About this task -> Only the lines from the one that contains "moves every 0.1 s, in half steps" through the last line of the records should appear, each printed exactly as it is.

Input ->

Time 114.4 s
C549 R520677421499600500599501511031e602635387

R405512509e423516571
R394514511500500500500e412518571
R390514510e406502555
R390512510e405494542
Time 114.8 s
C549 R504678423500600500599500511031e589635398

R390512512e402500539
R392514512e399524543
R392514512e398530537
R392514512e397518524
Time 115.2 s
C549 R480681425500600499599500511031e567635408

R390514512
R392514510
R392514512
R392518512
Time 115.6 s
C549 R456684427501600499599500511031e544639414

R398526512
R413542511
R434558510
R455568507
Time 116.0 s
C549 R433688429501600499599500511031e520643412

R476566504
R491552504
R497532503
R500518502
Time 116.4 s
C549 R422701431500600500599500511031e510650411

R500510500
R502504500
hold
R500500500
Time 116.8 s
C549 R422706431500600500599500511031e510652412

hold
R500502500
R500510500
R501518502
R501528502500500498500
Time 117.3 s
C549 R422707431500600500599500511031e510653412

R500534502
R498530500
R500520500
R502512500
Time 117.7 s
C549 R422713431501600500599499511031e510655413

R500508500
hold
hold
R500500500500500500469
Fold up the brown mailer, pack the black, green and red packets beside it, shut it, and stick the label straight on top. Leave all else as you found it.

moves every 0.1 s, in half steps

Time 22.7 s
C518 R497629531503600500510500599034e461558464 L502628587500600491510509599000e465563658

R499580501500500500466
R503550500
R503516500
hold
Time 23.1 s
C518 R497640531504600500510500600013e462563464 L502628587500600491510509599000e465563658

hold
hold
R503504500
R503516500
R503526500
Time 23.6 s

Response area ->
moves every 0.1 s, in half steps

Time 22.7 s
C518 R497629531503600500510500599034e461558464 L502628587500600491510509599000e465563658

R499580501500500500466
R503550500
R503516500
hold
Time 23.1 s
C518 R497640531504600500510500600013e462563464 L502628587500600491510509599000e465563658

hold
hold
R503504500
R503516500
R503526500
Time 23.6 s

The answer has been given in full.